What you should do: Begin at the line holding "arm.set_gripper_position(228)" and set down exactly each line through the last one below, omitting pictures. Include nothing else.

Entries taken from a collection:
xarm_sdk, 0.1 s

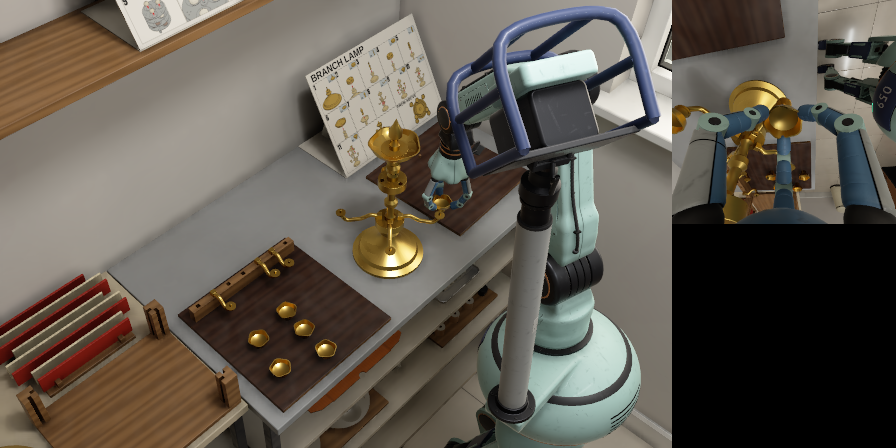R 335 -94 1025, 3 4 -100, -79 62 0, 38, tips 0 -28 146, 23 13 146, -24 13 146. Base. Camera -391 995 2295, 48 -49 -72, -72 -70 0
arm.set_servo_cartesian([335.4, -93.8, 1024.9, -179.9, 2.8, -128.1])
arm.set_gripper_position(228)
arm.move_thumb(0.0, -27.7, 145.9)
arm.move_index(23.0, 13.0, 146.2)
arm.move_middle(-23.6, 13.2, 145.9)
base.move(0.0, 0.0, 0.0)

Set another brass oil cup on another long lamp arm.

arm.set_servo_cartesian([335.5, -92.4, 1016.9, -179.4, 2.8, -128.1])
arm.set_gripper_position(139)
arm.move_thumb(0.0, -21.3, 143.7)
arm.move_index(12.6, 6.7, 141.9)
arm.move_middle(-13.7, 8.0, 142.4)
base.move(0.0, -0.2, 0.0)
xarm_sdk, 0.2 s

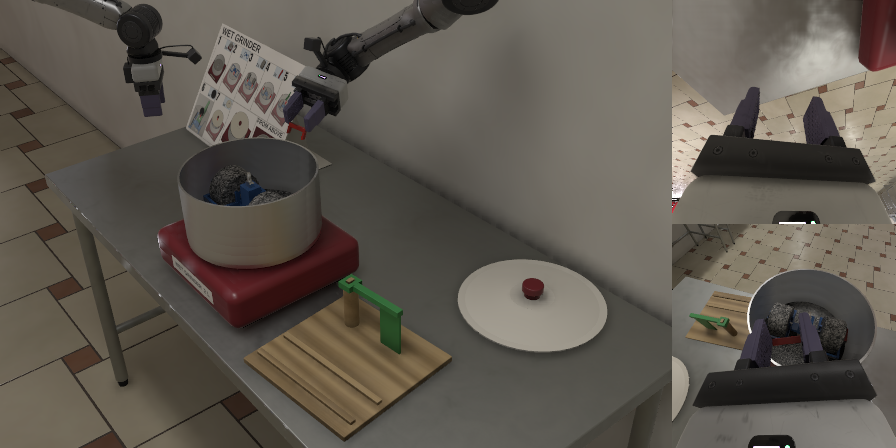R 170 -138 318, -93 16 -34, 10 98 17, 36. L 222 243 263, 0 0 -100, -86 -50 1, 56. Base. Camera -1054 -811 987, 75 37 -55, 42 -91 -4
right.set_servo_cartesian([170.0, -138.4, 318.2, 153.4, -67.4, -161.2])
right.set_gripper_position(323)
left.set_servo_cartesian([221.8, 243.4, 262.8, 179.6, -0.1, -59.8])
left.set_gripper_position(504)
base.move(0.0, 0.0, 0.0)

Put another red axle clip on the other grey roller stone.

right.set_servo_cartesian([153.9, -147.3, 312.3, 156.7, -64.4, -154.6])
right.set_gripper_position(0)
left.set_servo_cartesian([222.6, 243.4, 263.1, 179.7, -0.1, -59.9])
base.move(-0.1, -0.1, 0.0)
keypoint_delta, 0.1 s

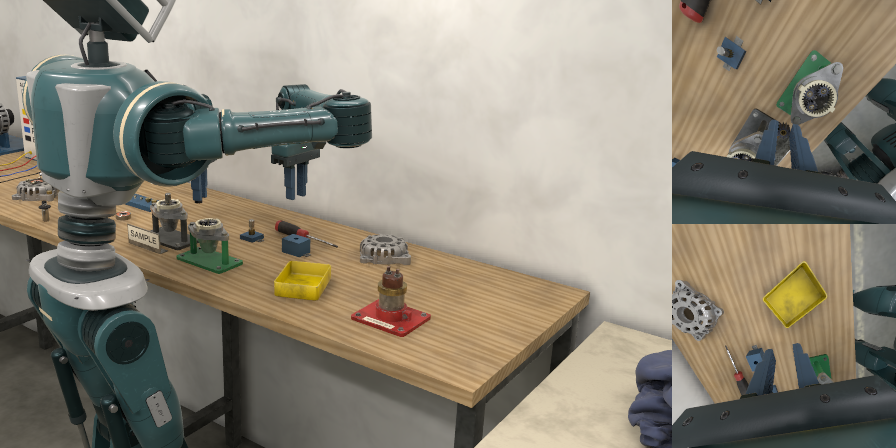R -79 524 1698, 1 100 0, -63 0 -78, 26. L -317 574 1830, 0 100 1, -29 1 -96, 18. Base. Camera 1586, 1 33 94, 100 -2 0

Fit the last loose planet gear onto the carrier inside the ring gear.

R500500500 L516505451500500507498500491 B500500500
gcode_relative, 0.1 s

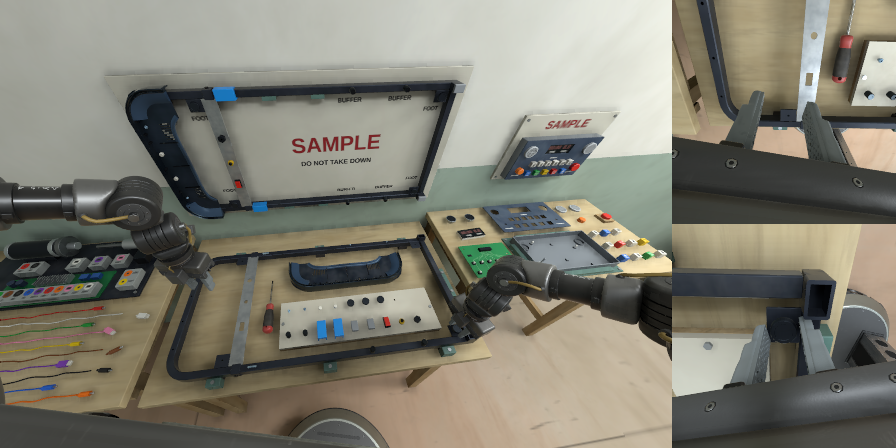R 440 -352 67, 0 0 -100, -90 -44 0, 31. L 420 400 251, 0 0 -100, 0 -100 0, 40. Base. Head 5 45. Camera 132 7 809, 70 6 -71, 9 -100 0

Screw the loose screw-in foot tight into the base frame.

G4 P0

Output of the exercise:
arm.set_gripper_position(228)
arm.move_thumb(0.0, -27.7, 145.9)
arm.move_index(23.0, 13.0, 146.2)
arm.move_middle(-23.6, 13.2, 145.9)
base.move(0.0, 0.0, 0.0)

Set another brass oil cup on another long lamp arm.

arm.set_servo_cartesian([335.5, -92.4, 1016.9, -179.4, 2.8, -128.1])
arm.set_gripper_position(139)
arm.move_thumb(0.0, -21.3, 143.7)
arm.move_index(12.6, 6.7, 141.9)
arm.move_middle(-13.7, 8.0, 142.4)
base.move(0.0, -0.2, 0.0)
xarm_sdk, 0.2 s

R 170 -138 318, -93 16 -34, 10 98 17, 36. L 222 243 263, 0 0 -100, -86 -50 1, 56. Base. Camera -1054 -811 987, 75 37 -55, 42 -91 -4
right.set_servo_cartesian([170.0, -138.4, 318.2, 153.4, -67.4, -161.2])
right.set_gripper_position(323)
left.set_servo_cartesian([221.8, 243.4, 262.8, 179.6, -0.1, -59.8])
left.set_gripper_position(504)
base.move(0.0, 0.0, 0.0)

Put another red axle clip on the other grey roller stone.

right.set_servo_cartesian([153.9, -147.3, 312.3, 156.7, -64.4, -154.6])
right.set_gripper_position(0)
left.set_servo_cartesian([222.6, 243.4, 263.1, 179.7, -0.1, -59.9])
base.move(-0.1, -0.1, 0.0)
keypoint_delta, 0.1 s

R -79 524 1698, 1 100 0, -63 0 -78, 26. L -317 574 1830, 0 100 1, -29 1 -96, 18. Base. Camera 1586, 1 33 94, 100 -2 0

Fit the last loose planet gear onto the carrier inside the ring gear.

R500500500 L516505451500500507498500491 B500500500
gcode_relative, 0.1 s

R 440 -352 67, 0 0 -100, -90 -44 0, 31. L 420 400 251, 0 0 -100, 0 -100 0, 40. Base. Head 5 45. Camera 132 7 809, 70 6 -71, 9 -100 0

Screw the loose screw-in foot tight into the base frame.

G4 P0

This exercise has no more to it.